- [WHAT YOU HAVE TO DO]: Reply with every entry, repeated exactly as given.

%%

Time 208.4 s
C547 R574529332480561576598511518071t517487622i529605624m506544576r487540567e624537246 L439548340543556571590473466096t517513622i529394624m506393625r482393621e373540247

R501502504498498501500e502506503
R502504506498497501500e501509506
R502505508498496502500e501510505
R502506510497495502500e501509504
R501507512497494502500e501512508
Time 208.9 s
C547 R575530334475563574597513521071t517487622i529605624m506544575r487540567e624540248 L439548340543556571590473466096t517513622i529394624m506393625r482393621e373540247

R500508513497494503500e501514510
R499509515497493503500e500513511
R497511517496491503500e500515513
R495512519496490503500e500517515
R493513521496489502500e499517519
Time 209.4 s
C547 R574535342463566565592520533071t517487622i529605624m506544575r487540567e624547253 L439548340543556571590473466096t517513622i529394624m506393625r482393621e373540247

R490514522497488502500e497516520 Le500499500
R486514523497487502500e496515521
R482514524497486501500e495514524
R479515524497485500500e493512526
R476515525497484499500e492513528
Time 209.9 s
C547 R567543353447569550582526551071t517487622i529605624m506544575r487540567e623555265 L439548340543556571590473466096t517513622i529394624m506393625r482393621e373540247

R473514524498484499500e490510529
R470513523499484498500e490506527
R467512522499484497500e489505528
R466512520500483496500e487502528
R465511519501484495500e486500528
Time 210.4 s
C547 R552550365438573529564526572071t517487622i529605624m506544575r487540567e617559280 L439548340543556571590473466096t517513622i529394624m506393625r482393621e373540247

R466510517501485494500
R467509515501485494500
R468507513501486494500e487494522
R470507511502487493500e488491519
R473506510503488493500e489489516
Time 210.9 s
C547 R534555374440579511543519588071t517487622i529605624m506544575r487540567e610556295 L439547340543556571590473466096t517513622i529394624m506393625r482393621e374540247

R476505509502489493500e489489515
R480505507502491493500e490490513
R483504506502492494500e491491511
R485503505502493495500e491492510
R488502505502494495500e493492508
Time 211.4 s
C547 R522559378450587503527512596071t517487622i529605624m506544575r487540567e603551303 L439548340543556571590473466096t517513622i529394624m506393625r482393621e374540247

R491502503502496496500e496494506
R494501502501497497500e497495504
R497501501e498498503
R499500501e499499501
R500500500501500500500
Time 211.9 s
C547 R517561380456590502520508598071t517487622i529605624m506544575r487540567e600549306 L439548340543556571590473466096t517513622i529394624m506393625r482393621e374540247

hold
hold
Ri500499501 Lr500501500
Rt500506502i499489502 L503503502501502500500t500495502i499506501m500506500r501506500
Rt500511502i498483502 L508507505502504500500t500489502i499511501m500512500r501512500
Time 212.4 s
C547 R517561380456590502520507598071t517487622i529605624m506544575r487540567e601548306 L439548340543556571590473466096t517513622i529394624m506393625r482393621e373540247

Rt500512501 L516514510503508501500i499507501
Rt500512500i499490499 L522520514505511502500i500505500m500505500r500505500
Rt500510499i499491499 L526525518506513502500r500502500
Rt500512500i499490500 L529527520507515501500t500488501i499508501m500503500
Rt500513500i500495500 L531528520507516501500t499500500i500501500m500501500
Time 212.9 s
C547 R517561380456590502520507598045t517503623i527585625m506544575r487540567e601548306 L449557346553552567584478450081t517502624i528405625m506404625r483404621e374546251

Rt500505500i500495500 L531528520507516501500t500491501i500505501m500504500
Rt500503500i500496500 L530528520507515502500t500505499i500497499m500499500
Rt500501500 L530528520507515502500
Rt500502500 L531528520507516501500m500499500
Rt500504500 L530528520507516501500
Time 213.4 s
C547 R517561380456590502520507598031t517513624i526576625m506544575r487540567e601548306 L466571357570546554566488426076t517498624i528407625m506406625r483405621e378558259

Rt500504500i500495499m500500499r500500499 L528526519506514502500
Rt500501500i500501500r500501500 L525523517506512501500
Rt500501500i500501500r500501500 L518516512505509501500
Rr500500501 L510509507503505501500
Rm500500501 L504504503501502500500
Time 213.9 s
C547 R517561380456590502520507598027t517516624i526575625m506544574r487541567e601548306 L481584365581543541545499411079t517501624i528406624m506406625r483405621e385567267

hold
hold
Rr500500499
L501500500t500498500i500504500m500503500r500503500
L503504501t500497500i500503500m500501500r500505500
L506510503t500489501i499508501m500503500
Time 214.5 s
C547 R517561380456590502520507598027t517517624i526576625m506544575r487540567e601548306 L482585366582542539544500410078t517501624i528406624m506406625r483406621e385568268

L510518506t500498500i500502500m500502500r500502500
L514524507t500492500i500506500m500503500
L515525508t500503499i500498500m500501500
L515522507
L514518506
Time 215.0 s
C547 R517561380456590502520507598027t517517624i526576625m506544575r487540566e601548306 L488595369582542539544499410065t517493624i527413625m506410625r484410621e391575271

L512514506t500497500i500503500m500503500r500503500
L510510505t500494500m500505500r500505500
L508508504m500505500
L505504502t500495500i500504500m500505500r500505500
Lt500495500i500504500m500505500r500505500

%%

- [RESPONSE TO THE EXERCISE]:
Time 208.4 s
C547 R574529332480561576598511518071t517487622i529605624m506544576r487540567e624537246 L439548340543556571590473466096t517513622i529394624m506393625r482393621e373540247

R501502504498498501500e502506503
R502504506498497501500e501509506
R502505508498496502500e501510505
R502506510497495502500e501509504
R501507512497494502500e501512508
Time 208.9 s
C547 R575530334475563574597513521071t517487622i529605624m506544575r487540567e624540248 L439548340543556571590473466096t517513622i529394624m506393625r482393621e373540247

R500508513497494503500e501514510
R499509515497493503500e500513511
R497511517496491503500e500515513
R495512519496490503500e500517515
R493513521496489502500e499517519
Time 209.4 s
C547 R574535342463566565592520533071t517487622i529605624m506544575r487540567e624547253 L439548340543556571590473466096t517513622i529394624m506393625r482393621e373540247

R490514522497488502500e497516520 Le500499500
R486514523497487502500e496515521
R482514524497486501500e495514524
R479515524497485500500e493512526
R476515525497484499500e492513528
Time 209.9 s
C547 R567543353447569550582526551071t517487622i529605624m506544575r487540567e623555265 L439548340543556571590473466096t517513622i529394624m506393625r482393621e373540247

R473514524498484499500e490510529
R470513523499484498500e490506527
R467512522499484497500e489505528
R466512520500483496500e487502528
R465511519501484495500e486500528
Time 210.4 s
C547 R552550365438573529564526572071t517487622i529605624m506544575r487540567e617559280 L439548340543556571590473466096t517513622i529394624m506393625r482393621e373540247

R466510517501485494500
R467509515501485494500
R468507513501486494500e487494522
R470507511502487493500e488491519
R473506510503488493500e489489516
Time 210.9 s
C547 R534555374440579511543519588071t517487622i529605624m506544575r487540567e610556295 L439547340543556571590473466096t517513622i529394624m506393625r482393621e374540247

R476505509502489493500e489489515
R480505507502491493500e490490513
R483504506502492494500e491491511
R485503505502493495500e491492510
R488502505502494495500e493492508
Time 211.4 s
C547 R522559378450587503527512596071t517487622i529605624m506544575r487540567e603551303 L439548340543556571590473466096t517513622i529394624m506393625r482393621e374540247

R491502503502496496500e496494506
R494501502501497497500e497495504
R497501501e498498503
R499500501e499499501
R500500500501500500500
Time 211.9 s
C547 R517561380456590502520508598071t517487622i529605624m506544575r487540567e600549306 L439548340543556571590473466096t517513622i529394624m506393625r482393621e374540247

hold
hold
Ri500499501 Lr500501500
Rt500506502i499489502 L503503502501502500500t500495502i499506501m500506500r501506500
Rt500511502i498483502 L508507505502504500500t500489502i499511501m500512500r501512500
Time 212.4 s
C547 R517561380456590502520507598071t517487622i529605624m506544575r487540567e601548306 L439548340543556571590473466096t517513622i529394624m506393625r482393621e373540247

Rt500512501 L516514510503508501500i499507501
Rt500512500i499490499 L522520514505511502500i500505500m500505500r500505500
Rt500510499i499491499 L526525518506513502500r500502500
Rt500512500i499490500 L529527520507515501500t500488501i499508501m500503500
Rt500513500i500495500 L531528520507516501500t499500500i500501500m500501500
Time 212.9 s
C547 R517561380456590502520507598045t517503623i527585625m506544575r487540567e601548306 L449557346553552567584478450081t517502624i528405625m506404625r483404621e374546251

Rt500505500i500495500 L531528520507516501500t500491501i500505501m500504500
Rt500503500i500496500 L530528520507515502500t500505499i500497499m500499500
Rt500501500 L530528520507515502500
Rt500502500 L531528520507516501500m500499500
Rt500504500 L530528520507516501500
Time 213.4 s
C547 R517561380456590502520507598031t517513624i526576625m506544575r487540567e601548306 L466571357570546554566488426076t517498624i528407625m506406625r483405621e378558259

Rt500504500i500495499m500500499r500500499 L528526519506514502500
Rt500501500i500501500r500501500 L525523517506512501500
Rt500501500i500501500r500501500 L518516512505509501500
Rr500500501 L510509507503505501500
Rm500500501 L504504503501502500500
Time 213.9 s
C547 R517561380456590502520507598027t517516624i526575625m506544574r487541567e601548306 L481584365581543541545499411079t517501624i528406624m506406625r483405621e385567267

hold
hold
Rr500500499
L501500500t500498500i500504500m500503500r500503500
L503504501t500497500i500503500m500501500r500505500
L506510503t500489501i499508501m500503500
Time 214.5 s
C547 R517561380456590502520507598027t517517624i526576625m506544575r487540567e601548306 L482585366582542539544500410078t517501624i528406624m506406625r483406621e385568268

L510518506t500498500i500502500m500502500r500502500
L514524507t500492500i500506500m500503500
L515525508t500503499i500498500m500501500
L515522507
L514518506
Time 215.0 s
C547 R517561380456590502520507598027t517517624i526576625m506544575r487540566e601548306 L488595369582542539544499410065t517493624i527413625m506410625r484410621e391575271

L512514506t500497500i500503500m500503500r500503500
L510510505t500494500m500505500r500505500
L508508504m500505500
L505504502t500495500i500504500m500505500r500505500
Lt500495500i500504500m500505500r500505500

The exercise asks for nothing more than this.